---
license: apache-2.0
base_model: stabilityai/stable-diffusion-xl-base-1.0
tags:
- stable-diffusion-xl
- stable-diffusion-xl-diffusers
- text-to-image
- diffusers
- controlnet
inference: false
language:
- en
pipeline_tag: text-to-image
---

# Softedge ControlNet
EcomXL contains a series of text-to-image diffusion models optimized for e-commerce scenarios, developed based on [Stable Diffusion XL](https://huggingface.co/stabilityai/stable-diffusion-xl-base-1.0).<br/>
The controlnet weights are fine-tuned based on stable-diffusion-xl-base-1.0.
It works good on SDXL as well as community models based on SDXL.
The model is trained on general data and taobao e-commerce data, and has good capabilities in both general and e-commerce scenarios.

## Examples
These cases are generated using AUTOMATIC1111/stable-diffusion-webui.

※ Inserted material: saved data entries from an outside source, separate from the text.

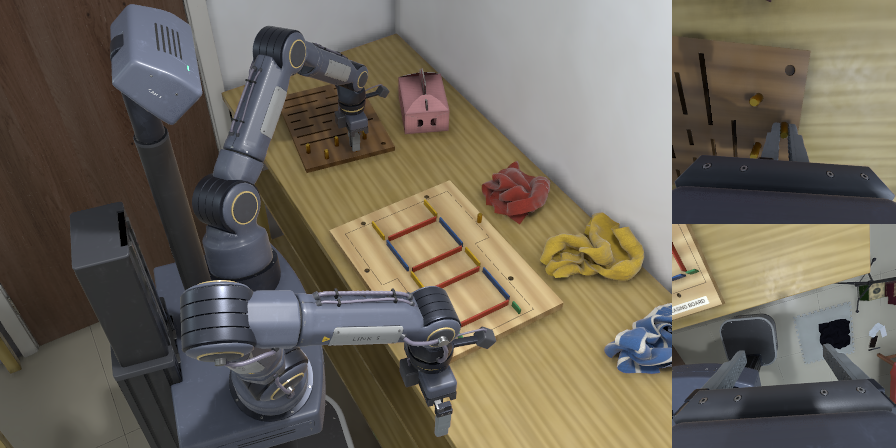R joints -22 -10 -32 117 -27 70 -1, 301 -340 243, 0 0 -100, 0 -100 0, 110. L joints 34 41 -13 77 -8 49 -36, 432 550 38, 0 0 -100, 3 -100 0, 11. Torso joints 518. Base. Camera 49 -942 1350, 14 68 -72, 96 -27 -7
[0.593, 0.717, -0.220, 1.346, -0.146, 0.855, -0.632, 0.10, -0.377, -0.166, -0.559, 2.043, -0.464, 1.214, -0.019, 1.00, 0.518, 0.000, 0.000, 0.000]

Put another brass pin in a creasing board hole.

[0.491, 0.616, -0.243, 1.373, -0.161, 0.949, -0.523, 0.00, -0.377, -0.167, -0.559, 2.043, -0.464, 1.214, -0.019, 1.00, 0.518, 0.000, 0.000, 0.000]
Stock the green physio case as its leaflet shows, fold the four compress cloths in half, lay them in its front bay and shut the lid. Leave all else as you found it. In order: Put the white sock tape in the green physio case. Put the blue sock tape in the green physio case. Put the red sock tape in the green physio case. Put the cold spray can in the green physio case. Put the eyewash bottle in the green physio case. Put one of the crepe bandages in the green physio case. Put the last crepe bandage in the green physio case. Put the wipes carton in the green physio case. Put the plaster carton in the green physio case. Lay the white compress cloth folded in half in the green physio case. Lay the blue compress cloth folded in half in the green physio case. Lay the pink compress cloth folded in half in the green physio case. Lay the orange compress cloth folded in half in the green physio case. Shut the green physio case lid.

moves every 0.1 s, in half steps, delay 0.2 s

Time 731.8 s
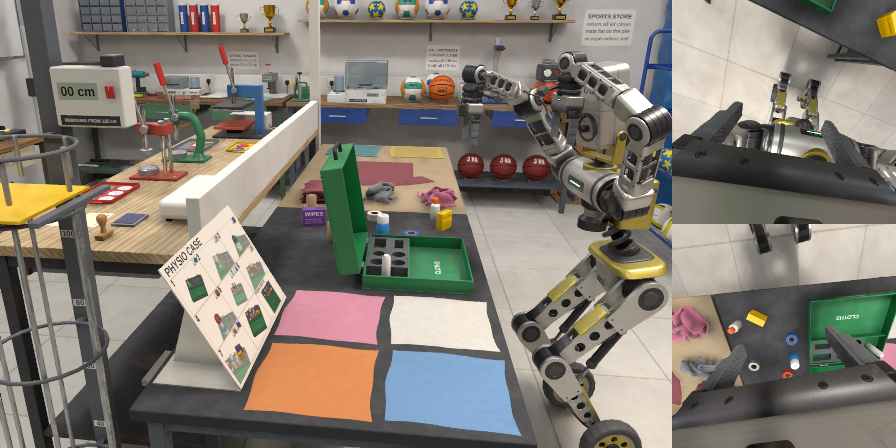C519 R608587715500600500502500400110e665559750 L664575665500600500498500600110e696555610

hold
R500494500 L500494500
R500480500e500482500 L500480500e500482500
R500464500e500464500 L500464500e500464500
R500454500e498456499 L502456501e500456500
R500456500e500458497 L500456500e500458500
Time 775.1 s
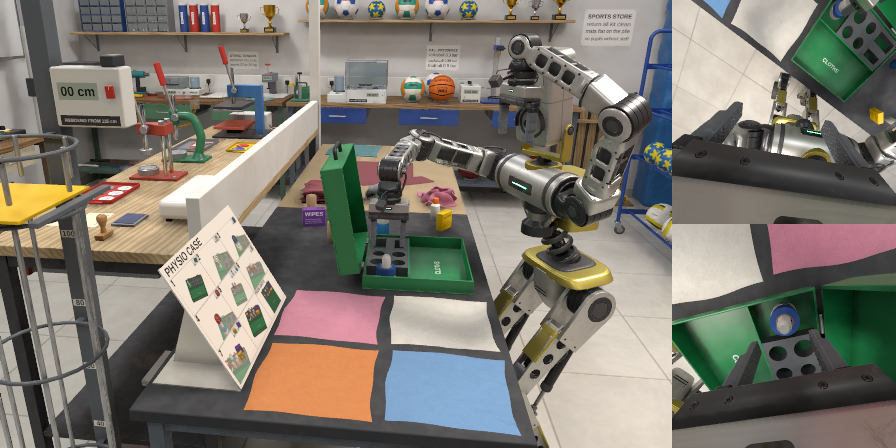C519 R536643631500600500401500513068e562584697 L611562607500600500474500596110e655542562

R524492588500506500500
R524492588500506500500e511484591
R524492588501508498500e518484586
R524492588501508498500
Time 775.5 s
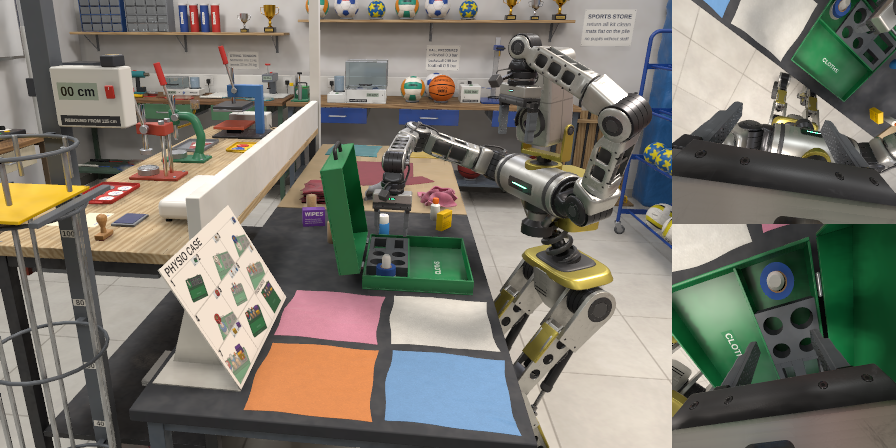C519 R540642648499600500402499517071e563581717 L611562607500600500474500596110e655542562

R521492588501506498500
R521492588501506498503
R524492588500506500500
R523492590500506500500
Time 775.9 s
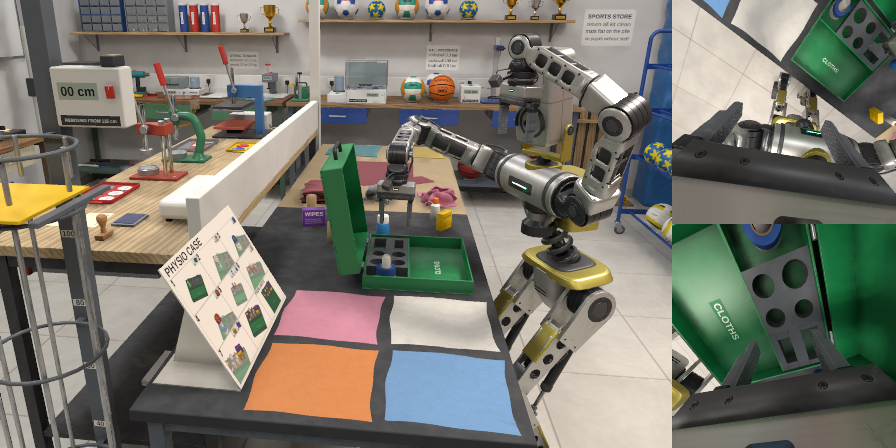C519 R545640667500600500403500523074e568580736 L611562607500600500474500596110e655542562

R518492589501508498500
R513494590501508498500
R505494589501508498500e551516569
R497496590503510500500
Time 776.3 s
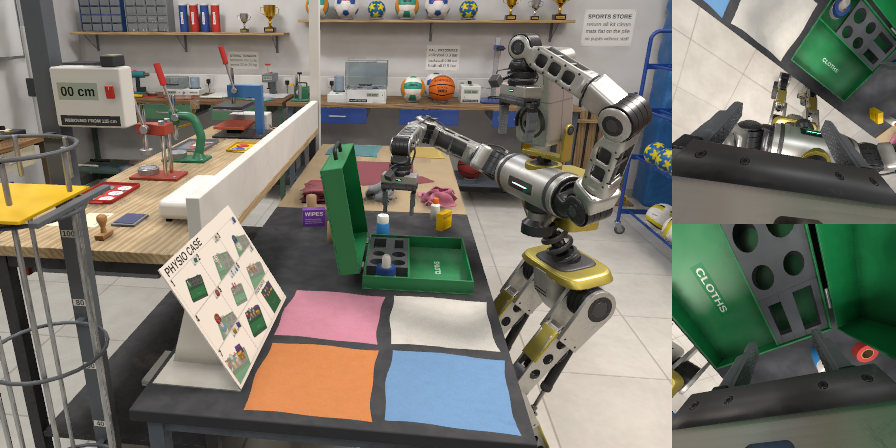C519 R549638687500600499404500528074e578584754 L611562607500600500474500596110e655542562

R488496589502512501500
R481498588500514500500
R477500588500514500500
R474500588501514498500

`softedge`|`weight-0.6`|`weight-0.8`
:--:|:--:|:--:
![images)](./images/1_0.png) | ![images)](./images/1_1.png) | ![images)](./images/1_2.png)
![images)](./images/2_0.png) | ![images)](./images/2_1.png) | ![images)](./images/2_2.png)
![images)](./images/3_0.png) | ![images)](./images/3_1.png) | ![images)](./images/3_2.png)
![images)](./images/4_0.png) | ![images)](./images/4_1.png) | ![images)](./images/4_2.png)


## Usage with Diffusers
```python
from diffusers import (
    ControlNetModel,
    StableDiffusionXLControlNetPipeline,
    DPMSolverMultistepScheduler,
    AutoencoderKL
)
from diffusers.utils import load_image
from controlnet_aux import PidiNetDetector, HEDdetector
import torch
from PIL import Image

controlnet = ControlNetModel.from_pretrained(
    "alimama-creative/EcomXL_controlnet_softedge", torch_dtype=torch.float16, use_safetensors=True
)
vae = AutoencoderKL.from_pretrained('madebyollin/sdxl-vae-fp16-fix', torch_dtype=torch.float16)
pipe = StableDiffusionXLControlNetPipeline.from_pretrained(
    "stabilityai/stable-diffusion-xl-base-1.0", 
    controlnet=controlnet, 
    vae=vae,
    torch_dtype=torch.float16
)

pipe.scheduler = DPMSolverMultistepScheduler.from_config(pipe.scheduler.config)
# pipe.enable_xformers_memory_efficient_attention()
pipe.to(device="cuda", dtype=torch.float16)
pipe.enable_vae_slicing()


image = load_image(
    "https://huggingface.co/alimama-creative/EcomXL_controlnet_softedge/resolve/main/images/1_1.png"
)
edge_processor = PidiNetDetector.from_pretrained('lllyasviel/Annotators')
edge_image = edge_processor(image, safe=False) # set True to use pidisafe

prompt="a bottle on the Twilight Grassland, Sitting on the ground, a couple of tall grass sitting in a field of tall grass, sunset,"
negative_prompt = "low quality, bad quality, sketches"

output = pipe(
    prompt, 
    negative_prompt=negative_prompt, 
    image=edge_image, 
    num_inference_steps=25,
    controlnet_conditioning_scale=0.6,
    guidance_scale=7,
    width=1024,
    height=1024,
).images[0]

output.save(f'test_edge.png')

```
The model exhibits good performance when the controlnet weight (controlnet_condition_scale) is within the range of 0.6 to 0.8.

## Training details

Mixed precision: FP16<br/>
Learning rate: 1e-5<br/>
batch size: 1024<br/>
Noise offset: 0.05<br/>
The model is trained for 37k steps.
The training data includes 12M laion2B and internal sources images with aesthetic 6 plus, as well as 3M Taobao e-commerce images. The softedge preproessor during training is randomly selected from pidinet, hed, pidisafe and hedsafe, which are officially supported by Automatic&&Mikubill. The model has good performance when the weight is in 0.6~0.8.